DPD
-
DST
35.00km
-
Teren
3.00km
-
Czas
01:35
-
VAVG
22.11km/h
-
Sprzęt Merida Matts TFS 100D
-
Aktywność Jazda na rowerze
+10 na starcie to niejakie novum. Ale bardzo pożądane. Ubieram kurteczkę ale w locie okazuje się, że spokojnie mogłem uzbroić się w dużo lżejszą bluzę. Jechało się bardzo przyjemnie i spokojnie. Wiaterku jakoś nie zarejestrowałem. Dziś przez Gródków, Łagiszę i Dąbrowę Górniczą. Upgrade śniadania już w Sosnowcu bo moja ciastkarnio-piekarnia znów nawaliła i otwarte od 7:00.

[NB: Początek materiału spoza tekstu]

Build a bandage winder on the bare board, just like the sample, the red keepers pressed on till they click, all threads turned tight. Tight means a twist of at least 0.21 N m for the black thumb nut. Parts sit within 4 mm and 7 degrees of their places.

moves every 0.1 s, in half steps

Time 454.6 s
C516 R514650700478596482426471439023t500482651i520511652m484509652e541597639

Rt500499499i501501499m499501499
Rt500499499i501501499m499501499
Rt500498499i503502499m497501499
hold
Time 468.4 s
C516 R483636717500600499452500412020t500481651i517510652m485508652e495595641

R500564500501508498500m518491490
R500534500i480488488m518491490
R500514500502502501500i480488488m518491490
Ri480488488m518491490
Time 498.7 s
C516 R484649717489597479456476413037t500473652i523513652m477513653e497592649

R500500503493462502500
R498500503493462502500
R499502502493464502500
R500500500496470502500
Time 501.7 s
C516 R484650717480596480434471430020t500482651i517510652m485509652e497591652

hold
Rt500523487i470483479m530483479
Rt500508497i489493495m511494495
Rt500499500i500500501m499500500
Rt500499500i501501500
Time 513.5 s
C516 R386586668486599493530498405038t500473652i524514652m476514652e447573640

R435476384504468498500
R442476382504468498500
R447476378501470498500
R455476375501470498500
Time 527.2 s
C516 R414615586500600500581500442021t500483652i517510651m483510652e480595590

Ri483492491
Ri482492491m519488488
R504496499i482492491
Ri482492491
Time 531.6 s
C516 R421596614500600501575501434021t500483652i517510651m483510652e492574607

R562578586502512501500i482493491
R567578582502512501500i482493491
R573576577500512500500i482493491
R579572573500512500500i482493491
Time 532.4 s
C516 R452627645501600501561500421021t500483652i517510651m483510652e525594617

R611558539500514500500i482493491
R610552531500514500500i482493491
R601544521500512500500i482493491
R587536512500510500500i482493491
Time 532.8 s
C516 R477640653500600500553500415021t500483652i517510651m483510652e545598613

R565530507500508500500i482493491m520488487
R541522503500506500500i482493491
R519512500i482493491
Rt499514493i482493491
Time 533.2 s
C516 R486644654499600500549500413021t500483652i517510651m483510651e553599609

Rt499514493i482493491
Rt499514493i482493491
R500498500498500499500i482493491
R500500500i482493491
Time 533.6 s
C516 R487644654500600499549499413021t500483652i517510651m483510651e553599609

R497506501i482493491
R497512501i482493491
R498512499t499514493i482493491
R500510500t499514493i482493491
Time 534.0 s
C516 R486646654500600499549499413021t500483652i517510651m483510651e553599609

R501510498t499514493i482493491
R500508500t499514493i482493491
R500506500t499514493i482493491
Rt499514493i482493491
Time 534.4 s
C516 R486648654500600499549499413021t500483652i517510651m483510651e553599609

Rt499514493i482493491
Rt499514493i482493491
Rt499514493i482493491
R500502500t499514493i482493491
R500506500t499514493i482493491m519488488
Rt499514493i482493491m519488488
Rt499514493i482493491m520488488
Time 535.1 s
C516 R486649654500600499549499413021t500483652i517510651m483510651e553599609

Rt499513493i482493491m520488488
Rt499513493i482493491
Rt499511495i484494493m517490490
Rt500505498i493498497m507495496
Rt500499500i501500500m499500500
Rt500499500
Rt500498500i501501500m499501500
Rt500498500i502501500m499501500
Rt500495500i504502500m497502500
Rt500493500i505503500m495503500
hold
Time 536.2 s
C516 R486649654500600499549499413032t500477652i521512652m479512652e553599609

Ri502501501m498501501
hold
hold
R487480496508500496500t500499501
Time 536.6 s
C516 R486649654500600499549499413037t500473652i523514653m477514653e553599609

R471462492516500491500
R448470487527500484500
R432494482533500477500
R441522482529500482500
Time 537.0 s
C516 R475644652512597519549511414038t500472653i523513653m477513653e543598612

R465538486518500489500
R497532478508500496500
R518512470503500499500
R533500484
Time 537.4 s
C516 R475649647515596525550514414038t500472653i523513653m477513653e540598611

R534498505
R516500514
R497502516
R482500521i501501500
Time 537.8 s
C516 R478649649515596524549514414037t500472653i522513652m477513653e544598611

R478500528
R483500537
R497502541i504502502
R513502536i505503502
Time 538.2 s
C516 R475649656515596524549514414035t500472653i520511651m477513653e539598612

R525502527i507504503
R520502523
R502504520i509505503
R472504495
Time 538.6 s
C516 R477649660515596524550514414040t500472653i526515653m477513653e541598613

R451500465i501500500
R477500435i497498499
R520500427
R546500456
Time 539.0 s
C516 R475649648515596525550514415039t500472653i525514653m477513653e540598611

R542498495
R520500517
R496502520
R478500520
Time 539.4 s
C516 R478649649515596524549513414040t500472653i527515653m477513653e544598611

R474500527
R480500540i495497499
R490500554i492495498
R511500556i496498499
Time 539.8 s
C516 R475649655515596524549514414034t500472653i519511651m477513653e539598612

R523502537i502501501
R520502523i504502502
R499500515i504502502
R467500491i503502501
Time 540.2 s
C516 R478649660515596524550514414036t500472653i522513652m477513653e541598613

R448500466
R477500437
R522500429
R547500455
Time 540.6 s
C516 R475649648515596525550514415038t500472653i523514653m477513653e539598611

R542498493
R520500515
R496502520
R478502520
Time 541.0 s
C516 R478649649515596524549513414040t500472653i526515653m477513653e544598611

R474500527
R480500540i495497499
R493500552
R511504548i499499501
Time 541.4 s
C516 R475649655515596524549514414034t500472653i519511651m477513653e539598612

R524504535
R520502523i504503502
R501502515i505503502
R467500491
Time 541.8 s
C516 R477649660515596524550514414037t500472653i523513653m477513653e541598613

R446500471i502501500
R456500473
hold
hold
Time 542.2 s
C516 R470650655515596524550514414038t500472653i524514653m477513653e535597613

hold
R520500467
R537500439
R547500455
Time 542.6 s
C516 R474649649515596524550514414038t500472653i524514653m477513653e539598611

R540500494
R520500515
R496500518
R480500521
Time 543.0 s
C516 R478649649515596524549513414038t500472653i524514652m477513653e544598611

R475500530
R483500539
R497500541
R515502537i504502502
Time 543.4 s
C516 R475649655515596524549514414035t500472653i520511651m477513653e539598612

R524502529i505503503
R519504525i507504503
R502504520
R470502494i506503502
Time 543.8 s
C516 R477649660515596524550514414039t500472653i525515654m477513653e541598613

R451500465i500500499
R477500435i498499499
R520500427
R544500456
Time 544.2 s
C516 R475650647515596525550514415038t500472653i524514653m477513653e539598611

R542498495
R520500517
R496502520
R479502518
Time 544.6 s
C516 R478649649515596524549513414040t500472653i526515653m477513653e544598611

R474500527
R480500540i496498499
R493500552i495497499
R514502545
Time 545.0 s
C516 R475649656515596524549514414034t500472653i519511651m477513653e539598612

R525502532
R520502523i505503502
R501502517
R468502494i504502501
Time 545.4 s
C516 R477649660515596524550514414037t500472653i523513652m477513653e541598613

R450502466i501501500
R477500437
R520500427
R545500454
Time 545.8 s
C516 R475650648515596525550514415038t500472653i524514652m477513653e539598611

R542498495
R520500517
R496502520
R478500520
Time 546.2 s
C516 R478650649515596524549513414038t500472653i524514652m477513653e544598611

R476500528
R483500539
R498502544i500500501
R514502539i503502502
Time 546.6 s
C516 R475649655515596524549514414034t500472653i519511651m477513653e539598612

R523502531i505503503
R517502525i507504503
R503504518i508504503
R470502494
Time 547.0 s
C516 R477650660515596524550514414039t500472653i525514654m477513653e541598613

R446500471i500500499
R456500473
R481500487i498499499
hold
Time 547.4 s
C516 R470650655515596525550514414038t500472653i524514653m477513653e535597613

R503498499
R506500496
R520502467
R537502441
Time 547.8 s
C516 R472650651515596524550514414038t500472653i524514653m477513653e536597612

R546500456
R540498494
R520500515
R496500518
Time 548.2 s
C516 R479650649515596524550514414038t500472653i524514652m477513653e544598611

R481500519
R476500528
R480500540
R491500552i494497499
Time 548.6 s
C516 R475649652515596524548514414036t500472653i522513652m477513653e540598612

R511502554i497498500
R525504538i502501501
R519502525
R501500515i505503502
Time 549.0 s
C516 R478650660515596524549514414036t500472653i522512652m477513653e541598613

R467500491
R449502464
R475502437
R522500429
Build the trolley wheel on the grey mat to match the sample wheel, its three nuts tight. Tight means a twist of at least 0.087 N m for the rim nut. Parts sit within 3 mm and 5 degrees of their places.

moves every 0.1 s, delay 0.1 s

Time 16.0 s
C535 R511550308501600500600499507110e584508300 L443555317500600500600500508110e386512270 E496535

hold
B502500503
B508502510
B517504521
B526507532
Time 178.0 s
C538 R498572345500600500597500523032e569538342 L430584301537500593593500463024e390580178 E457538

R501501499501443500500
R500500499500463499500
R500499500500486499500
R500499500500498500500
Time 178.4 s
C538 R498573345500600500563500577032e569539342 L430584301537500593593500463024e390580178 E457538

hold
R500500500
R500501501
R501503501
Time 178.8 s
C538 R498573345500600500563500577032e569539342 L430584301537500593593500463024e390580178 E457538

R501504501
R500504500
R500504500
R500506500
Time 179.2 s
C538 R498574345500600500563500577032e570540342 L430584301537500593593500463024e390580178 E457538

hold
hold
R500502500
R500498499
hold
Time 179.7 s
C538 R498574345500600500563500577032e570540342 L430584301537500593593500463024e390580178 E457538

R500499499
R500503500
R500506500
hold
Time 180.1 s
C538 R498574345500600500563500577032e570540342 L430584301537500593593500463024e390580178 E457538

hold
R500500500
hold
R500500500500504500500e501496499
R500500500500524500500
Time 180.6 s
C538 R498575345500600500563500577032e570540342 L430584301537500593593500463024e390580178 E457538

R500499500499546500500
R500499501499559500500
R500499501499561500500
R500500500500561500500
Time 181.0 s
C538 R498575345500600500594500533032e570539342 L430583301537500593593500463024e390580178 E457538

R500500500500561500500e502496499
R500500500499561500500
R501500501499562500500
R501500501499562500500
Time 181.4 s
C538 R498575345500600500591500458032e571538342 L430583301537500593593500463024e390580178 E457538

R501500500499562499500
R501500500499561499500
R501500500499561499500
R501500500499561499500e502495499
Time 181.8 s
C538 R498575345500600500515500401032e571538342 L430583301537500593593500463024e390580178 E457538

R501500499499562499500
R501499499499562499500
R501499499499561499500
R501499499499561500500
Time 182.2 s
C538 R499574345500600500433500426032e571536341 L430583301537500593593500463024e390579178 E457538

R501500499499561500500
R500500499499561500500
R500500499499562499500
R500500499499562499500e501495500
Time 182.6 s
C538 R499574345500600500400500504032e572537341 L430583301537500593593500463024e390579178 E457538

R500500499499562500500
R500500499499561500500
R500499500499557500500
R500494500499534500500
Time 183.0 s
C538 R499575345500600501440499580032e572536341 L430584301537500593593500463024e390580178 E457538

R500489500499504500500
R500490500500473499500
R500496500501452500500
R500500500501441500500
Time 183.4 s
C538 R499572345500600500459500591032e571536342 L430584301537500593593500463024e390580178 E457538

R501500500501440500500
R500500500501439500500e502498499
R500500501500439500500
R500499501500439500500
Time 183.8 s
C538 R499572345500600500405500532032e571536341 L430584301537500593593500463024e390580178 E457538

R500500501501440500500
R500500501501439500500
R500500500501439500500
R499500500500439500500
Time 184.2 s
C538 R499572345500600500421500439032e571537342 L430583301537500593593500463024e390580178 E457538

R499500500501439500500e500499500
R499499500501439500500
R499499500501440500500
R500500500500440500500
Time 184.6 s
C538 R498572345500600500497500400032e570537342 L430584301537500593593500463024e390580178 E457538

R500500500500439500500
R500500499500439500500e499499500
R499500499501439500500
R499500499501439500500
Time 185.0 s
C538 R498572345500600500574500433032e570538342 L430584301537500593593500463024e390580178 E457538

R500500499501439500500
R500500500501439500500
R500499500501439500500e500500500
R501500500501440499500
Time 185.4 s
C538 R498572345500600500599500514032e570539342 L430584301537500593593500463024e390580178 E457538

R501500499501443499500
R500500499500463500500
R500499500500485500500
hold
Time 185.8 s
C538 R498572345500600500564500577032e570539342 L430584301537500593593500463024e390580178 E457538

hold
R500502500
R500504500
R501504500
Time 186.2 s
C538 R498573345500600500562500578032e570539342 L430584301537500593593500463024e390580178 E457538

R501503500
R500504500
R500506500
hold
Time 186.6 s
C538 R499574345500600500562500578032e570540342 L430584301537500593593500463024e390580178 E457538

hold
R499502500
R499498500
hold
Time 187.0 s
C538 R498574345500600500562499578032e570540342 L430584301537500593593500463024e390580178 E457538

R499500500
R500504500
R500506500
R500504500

Powrót bez kombinacji. Mec, Środula, Będzin-Zamkowe, lasek grodziecki, lasek gródkowski, Psary. Trochę terenem. Decyzja o powrocie wyniknęła z tego, że na horyzoncie formowała się ołowiana chmurka a w prognozie ICM-u stało, że mogą być burze. Trochę też miało znaczenie to, że drobne kropelki pojawiły się już na starcie. Jak dojeżdżałem do domu to na południe ode mnie widziałem ścianę deszczu a będąc w domu już słyszałem grzmoty.